Der Naturschutzpreis des OGV Friedersried ging an ein Anwesen mit mächtigen Bäume, Bienenweide und Gemüsegarten.
Jakob Moro

Erich und Gerlinde Schmid aus Thanried freuen sich über den OGV Naturschutzpreis Grüner Daumen 2019 Foto: rjm
Erich und Gerlinde Schmid aus Thanried freuen sich über den OGV Naturschutzpreis Grüner Daumen 2019 Foto: rjm

Stamsried.Es gibt internationale und nationale Umwelt-und Naturschutzpreise. Deutschland, Bayern, Städte und Gemeinden, aber auch Firmen vergeben Umwelt- und Naturschutzpreise. Auch der Obst- und Gartenbauverein Friedersried vergibt seit einigen Jahren Jahr einen eigenen Naturschutzpreis. Waren es in den vergangenen Jahren die Familie Schlecht aus Thanried, Jagdpächter Ewald Plach und Resi Breu, die diese Auszeichnung bekamen, ging der diesjährige Preis an die Familie Schmid in Thanried.

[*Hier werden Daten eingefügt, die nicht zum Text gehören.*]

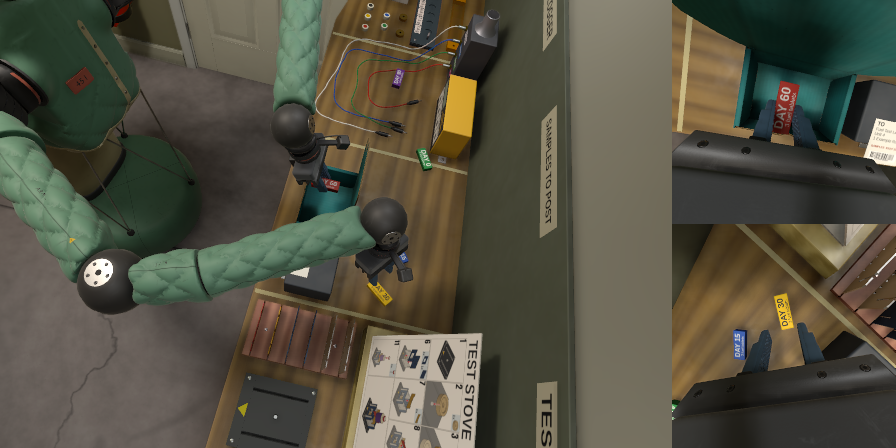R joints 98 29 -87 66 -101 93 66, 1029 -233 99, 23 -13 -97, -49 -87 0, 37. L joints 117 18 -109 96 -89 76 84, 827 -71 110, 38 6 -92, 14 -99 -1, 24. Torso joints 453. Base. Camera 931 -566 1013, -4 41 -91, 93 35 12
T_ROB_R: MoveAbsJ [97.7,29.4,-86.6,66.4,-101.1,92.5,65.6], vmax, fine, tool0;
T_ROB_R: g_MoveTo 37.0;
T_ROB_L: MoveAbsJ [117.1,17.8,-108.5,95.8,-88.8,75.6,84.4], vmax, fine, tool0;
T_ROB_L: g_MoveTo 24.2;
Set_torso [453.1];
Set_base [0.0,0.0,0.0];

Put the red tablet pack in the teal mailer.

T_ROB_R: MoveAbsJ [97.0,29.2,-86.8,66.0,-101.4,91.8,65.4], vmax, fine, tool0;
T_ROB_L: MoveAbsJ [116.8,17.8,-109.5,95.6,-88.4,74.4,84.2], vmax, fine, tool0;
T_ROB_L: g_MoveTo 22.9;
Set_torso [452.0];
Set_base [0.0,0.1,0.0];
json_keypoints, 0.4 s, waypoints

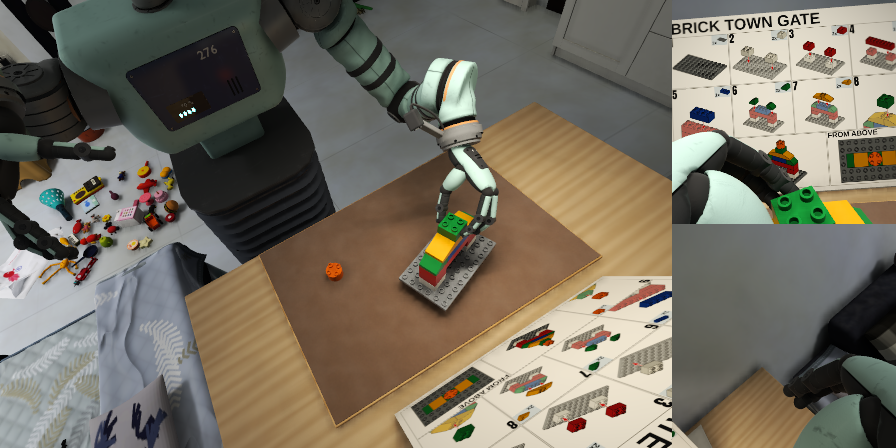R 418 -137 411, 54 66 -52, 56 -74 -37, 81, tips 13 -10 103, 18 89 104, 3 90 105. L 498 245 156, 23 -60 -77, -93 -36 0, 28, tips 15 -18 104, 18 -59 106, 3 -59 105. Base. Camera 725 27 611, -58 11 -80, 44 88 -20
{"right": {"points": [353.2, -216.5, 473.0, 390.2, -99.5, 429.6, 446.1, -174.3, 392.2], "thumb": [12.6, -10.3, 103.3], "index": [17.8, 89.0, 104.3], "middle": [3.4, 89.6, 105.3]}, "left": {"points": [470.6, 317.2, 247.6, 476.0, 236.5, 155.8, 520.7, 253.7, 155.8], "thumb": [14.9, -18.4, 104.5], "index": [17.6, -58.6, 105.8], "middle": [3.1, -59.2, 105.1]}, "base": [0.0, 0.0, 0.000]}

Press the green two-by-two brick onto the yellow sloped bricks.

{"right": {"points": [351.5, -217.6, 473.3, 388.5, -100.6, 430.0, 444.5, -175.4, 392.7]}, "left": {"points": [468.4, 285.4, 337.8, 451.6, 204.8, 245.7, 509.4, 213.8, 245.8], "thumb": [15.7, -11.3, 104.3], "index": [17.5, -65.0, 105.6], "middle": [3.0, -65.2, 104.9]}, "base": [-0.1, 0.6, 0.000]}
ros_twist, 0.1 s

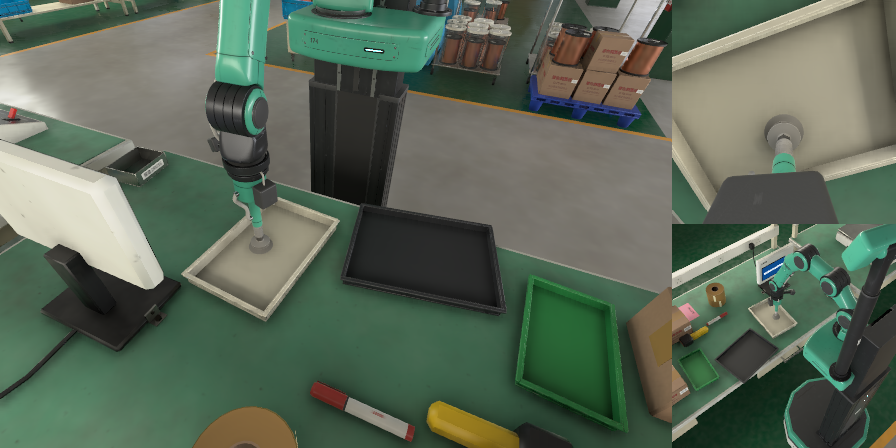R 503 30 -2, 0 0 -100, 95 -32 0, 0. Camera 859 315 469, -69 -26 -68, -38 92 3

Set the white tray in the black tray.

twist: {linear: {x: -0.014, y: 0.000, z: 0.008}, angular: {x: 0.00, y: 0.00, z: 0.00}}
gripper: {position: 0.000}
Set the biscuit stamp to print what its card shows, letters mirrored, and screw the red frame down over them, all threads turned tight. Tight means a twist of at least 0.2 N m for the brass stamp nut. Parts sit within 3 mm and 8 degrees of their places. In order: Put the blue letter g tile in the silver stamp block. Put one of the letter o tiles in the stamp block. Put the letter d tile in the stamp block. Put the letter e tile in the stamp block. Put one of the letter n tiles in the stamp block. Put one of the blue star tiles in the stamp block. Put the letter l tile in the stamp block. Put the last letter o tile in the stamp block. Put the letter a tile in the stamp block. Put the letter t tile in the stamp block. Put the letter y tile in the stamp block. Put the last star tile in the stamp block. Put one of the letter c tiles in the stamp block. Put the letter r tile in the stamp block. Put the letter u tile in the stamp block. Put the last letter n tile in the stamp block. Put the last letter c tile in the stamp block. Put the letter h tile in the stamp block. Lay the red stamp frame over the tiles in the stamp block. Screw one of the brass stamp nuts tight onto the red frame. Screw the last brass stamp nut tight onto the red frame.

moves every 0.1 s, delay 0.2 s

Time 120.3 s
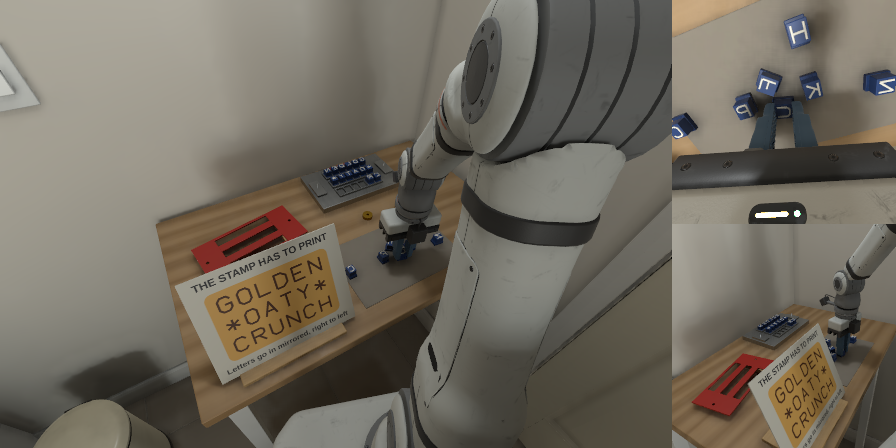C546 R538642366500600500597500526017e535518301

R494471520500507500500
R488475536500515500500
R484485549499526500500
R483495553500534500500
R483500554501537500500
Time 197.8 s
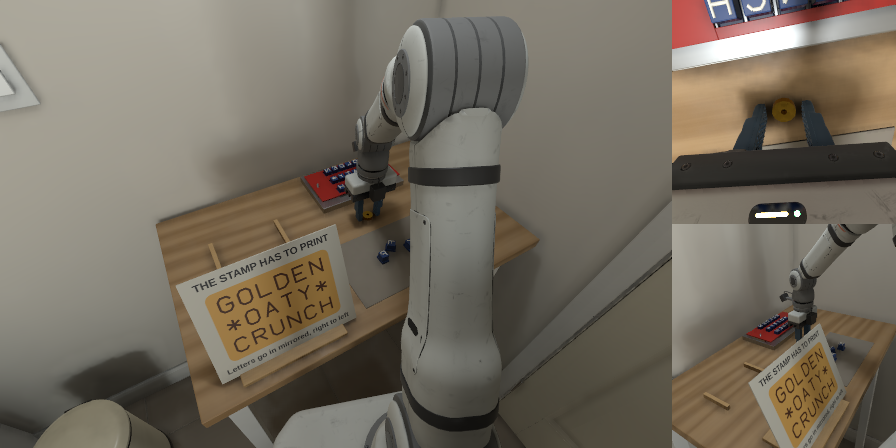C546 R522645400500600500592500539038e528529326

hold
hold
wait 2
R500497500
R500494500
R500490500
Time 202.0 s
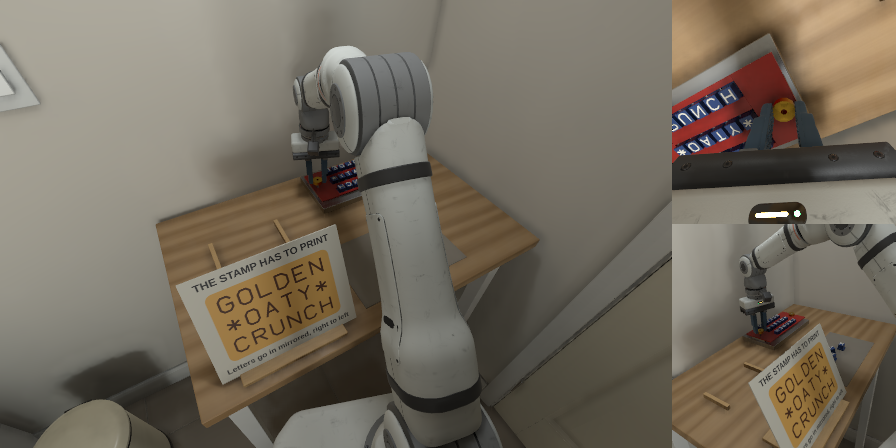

Mit Spannung wurde bei der Jahreshauptversammlung am vergangenen Dienstag die Verleihung des Naturschutzpreises 2019 erwartet. Vorsitzender Georg Fritsch sagte unter anderem: „Natur-Nachhaltigkeit und Vielfalt sind die Schlagwörter, wenn es um den Umweltschutz geht. Nicht die Klimaschutzkonferenzen verändern die Umwelt, die Nachhaltigkeit beginnt zuhause und fängt bei jedem einzeln an. So kann jeder einzelne etwas fürs Klima und zum Umweltschutz beitragen.“

Fritsch in seiner Laudatio über die Familie Schmid: „Ihr Anwesen in der Dorfmitte von Thanried ist markant durch fünf mächtige Walnussbäume, die alle zwischen 85 und 100 Jahre alt sind. Dabei steht einer direkt im Hofmittelpunkt als Hausbaum, was heute selten vorkommt und deshalb besonders hervorzuheben ist.“

Ein Gemüsegarten zur Selbstversorgung von gesunden Lebensmitteln ist auf dem Anwesen selbstverständlich. Die ganze Hofstelle ist mit viel Grün umgeben, darunter befinden sich Sträucher wie die Haselnuss, Holunder, Palmkatzen, Zaubernuss, Sanddorn und Schmetterlingssträucher in großer Anzahl. Weitere Sträucher und Pflanzen wechseln sich im Jahresverlauf mit dem Blühen ab. Eine kleine Naturteichanlage mitten im Garten sorgt für die Tierwelt als Tränke und Bademöglichkeit für Vögel an heißen Sommertagen.

Eine Bienenweide mit blühenden Jahresblumen ist für Hummeln und Bienen eine gern gesehene Abwechslung im Jahreskreislauf. Im weitläufigen Obstgarten der Familie mit 20 Obstbäumen steht ein Bienenhaus mit 15 Bienenvölkern. Da ein Bienenvolk am Höhepunkt seiner Entwicklung im Juni/Juli 20 000 bis 50 000 Bienen haben kann, sei die Familie Schmid bestimmt größter Tierbesitzer unserer Heimatregion.

Die Bienen fliegen in einem Umkreis von bis zu drei Kilometer, darum sind sie neben den Wildbienen wertvolle Bestäuber für unsere Obstbäume. Da es in den Ortschaften Friedersried, Raubersried und Thanried keine weiteren Bienenbesitzer gibt, sei die Arbeit der Familie Schmid besonders zu schätzen. Der erzeugte Honig kann bei der Familie Schmid neben anderen Honigprodukten direkt erworben werden. Neben der Betreuung der eigenen Bienenvölker kümmert sich die Familie noch um Bienen in der Weihermühle und in Stamsried.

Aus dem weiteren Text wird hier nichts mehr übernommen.